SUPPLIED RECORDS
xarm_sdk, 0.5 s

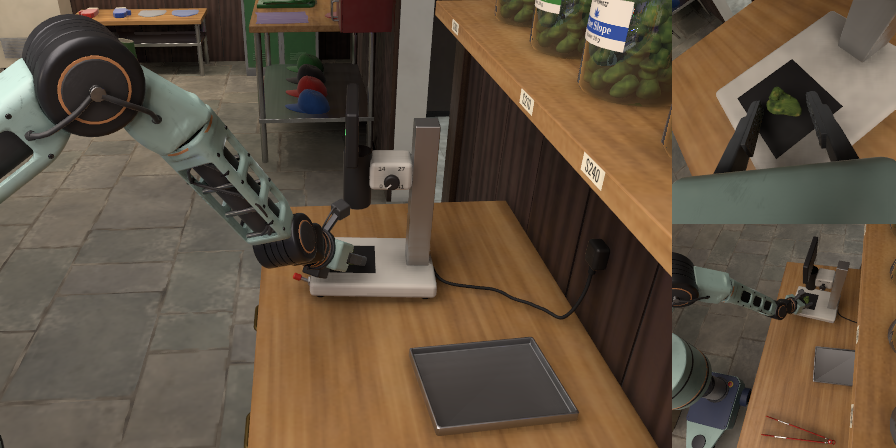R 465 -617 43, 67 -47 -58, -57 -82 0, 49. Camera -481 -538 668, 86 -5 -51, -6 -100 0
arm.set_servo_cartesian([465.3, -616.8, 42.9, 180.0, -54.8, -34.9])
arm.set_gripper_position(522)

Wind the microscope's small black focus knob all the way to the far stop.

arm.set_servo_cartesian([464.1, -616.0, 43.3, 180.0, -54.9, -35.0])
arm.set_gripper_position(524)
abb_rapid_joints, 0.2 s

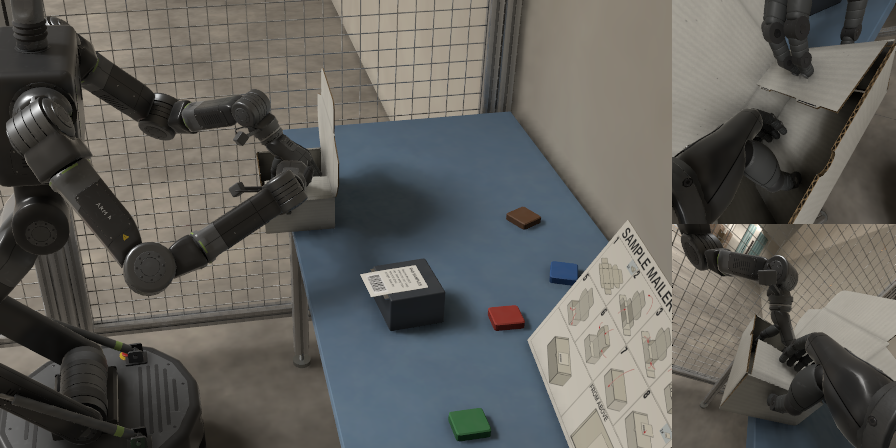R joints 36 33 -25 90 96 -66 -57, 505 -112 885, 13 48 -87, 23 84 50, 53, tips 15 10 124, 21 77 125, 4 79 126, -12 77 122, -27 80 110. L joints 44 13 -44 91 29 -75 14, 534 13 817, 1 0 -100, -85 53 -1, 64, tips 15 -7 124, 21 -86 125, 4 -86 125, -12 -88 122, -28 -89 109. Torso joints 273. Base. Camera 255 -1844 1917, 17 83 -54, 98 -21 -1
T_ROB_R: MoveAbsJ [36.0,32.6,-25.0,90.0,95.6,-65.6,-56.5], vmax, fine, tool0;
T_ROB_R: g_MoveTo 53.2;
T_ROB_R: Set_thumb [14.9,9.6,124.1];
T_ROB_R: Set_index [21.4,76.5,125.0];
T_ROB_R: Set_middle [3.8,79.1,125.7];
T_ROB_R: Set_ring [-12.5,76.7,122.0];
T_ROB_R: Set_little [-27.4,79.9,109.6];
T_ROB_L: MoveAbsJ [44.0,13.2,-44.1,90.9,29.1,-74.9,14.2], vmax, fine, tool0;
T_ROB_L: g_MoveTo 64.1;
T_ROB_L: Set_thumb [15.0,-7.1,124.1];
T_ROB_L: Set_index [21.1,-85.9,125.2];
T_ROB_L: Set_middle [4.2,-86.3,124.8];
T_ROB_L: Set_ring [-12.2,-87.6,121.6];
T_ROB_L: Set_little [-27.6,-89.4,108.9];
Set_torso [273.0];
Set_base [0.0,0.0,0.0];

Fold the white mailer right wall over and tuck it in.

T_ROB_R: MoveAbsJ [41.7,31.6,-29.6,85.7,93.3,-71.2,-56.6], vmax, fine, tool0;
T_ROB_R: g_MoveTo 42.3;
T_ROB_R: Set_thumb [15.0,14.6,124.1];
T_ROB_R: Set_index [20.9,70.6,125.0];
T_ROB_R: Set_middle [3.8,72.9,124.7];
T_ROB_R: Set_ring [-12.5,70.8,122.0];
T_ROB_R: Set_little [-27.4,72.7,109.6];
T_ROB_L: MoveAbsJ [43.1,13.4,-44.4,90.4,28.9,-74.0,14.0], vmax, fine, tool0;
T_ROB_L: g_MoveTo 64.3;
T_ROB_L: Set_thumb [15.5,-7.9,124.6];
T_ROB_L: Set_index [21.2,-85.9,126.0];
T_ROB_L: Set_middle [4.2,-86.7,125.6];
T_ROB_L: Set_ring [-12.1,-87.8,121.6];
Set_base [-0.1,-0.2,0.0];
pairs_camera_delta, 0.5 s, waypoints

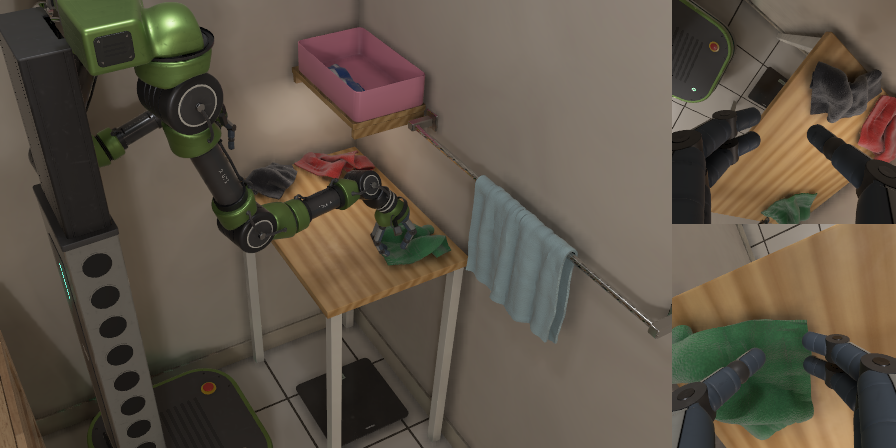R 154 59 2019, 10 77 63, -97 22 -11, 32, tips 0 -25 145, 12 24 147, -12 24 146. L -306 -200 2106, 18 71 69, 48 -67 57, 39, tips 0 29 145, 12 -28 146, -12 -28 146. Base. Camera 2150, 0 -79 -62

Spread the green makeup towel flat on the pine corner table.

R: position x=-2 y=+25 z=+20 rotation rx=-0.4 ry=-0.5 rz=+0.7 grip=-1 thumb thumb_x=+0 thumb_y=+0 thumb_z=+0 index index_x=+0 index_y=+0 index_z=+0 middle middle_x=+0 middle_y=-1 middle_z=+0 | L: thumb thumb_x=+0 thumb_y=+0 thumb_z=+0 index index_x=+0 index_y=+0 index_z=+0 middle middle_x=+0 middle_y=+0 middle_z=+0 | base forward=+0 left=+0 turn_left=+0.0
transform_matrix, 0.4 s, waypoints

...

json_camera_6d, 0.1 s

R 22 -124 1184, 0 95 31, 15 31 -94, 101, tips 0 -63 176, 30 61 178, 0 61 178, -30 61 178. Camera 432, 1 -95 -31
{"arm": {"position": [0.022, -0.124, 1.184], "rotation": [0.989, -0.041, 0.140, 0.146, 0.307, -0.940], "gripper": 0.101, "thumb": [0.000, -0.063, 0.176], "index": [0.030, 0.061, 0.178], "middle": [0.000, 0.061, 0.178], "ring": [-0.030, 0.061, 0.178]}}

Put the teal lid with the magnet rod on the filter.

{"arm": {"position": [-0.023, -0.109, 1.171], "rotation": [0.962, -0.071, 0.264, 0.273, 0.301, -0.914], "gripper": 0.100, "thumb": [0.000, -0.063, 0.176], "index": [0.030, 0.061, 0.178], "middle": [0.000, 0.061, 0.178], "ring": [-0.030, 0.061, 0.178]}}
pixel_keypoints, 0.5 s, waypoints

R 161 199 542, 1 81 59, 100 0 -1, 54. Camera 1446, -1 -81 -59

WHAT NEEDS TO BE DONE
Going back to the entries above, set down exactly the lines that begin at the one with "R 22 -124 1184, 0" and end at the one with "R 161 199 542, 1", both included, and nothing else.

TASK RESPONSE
R 22 -124 1184, 0 95 31, 15 31 -94, 101, tips 0 -63 176, 30 61 178, 0 61 178, -30 61 178. Camera 432, 1 -95 -31
{"arm": {"position": [0.022, -0.124, 1.184], "rotation": [0.989, -0.041, 0.140, 0.146, 0.307, -0.940], "gripper": 0.101, "thumb": [0.000, -0.063, 0.176], "index": [0.030, 0.061, 0.178], "middle": [0.000, 0.061, 0.178], "ring": [-0.030, 0.061, 0.178]}}

Put the teal lid with the magnet rod on the filter.

{"arm": {"position": [-0.023, -0.109, 1.171], "rotation": [0.962, -0.071, 0.264, 0.273, 0.301, -0.914], "gripper": 0.100, "thumb": [0.000, -0.063, 0.176], "index": [0.030, 0.061, 0.178], "middle": [0.000, 0.061, 0.178], "ring": [-0.030, 0.061, 0.178]}}
pixel_keypoints, 0.5 s, waypoints

R 161 199 542, 1 81 59, 100 0 -1, 54. Camera 1446, -1 -81 -59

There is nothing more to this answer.